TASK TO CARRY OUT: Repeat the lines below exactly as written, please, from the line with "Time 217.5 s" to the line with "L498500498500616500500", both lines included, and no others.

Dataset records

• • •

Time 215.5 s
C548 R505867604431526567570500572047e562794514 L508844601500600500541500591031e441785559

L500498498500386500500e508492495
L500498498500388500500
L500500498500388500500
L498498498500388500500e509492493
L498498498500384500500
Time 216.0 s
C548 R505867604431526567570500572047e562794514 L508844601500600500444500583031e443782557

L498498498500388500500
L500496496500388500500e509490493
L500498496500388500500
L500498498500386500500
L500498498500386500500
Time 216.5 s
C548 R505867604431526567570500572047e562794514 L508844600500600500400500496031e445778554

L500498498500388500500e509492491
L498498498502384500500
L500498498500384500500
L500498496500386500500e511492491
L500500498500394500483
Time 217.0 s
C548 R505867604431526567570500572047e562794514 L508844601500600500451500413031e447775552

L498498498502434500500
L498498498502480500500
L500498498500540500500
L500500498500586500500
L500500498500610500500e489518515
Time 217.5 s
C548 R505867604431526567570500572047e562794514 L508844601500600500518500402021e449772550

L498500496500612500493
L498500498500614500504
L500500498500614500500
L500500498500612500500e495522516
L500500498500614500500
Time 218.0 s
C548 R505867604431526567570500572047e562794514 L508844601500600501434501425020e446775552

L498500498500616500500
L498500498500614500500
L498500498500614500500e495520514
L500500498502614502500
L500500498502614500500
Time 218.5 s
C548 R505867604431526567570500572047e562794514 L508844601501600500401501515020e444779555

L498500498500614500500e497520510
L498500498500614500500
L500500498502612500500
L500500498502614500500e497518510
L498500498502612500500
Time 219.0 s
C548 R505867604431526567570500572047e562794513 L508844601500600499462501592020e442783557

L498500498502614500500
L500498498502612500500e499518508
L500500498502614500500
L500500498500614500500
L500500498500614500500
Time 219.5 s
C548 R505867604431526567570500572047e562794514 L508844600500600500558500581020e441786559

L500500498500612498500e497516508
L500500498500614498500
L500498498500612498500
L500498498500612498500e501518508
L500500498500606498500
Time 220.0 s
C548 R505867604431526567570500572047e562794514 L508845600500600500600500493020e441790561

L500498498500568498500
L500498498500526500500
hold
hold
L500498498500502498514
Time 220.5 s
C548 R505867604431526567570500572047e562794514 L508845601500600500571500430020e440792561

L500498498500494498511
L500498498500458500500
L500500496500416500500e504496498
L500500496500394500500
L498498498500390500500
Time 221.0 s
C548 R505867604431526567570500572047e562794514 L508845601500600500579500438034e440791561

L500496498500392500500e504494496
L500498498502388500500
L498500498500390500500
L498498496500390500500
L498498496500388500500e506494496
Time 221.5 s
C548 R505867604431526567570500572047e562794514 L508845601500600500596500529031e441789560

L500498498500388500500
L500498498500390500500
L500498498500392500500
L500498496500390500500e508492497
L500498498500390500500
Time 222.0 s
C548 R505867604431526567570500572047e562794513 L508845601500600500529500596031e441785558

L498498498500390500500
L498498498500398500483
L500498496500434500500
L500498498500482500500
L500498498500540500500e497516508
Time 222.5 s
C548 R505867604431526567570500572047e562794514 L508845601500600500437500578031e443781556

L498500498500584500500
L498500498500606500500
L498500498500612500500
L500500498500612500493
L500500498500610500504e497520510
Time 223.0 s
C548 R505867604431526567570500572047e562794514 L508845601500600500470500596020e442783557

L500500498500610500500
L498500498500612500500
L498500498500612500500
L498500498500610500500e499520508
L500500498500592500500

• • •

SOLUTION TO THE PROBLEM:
Time 217.5 s
C548 R505867604431526567570500572047e562794514 L508844601500600500518500402021e449772550

L498500496500612500493
L498500498500614500504
L500500498500614500500
L500500498500612500500e495522516
L500500498500614500500
Time 218.0 s
C548 R505867604431526567570500572047e562794514 L508844601500600501434501425020e446775552

L498500498500616500500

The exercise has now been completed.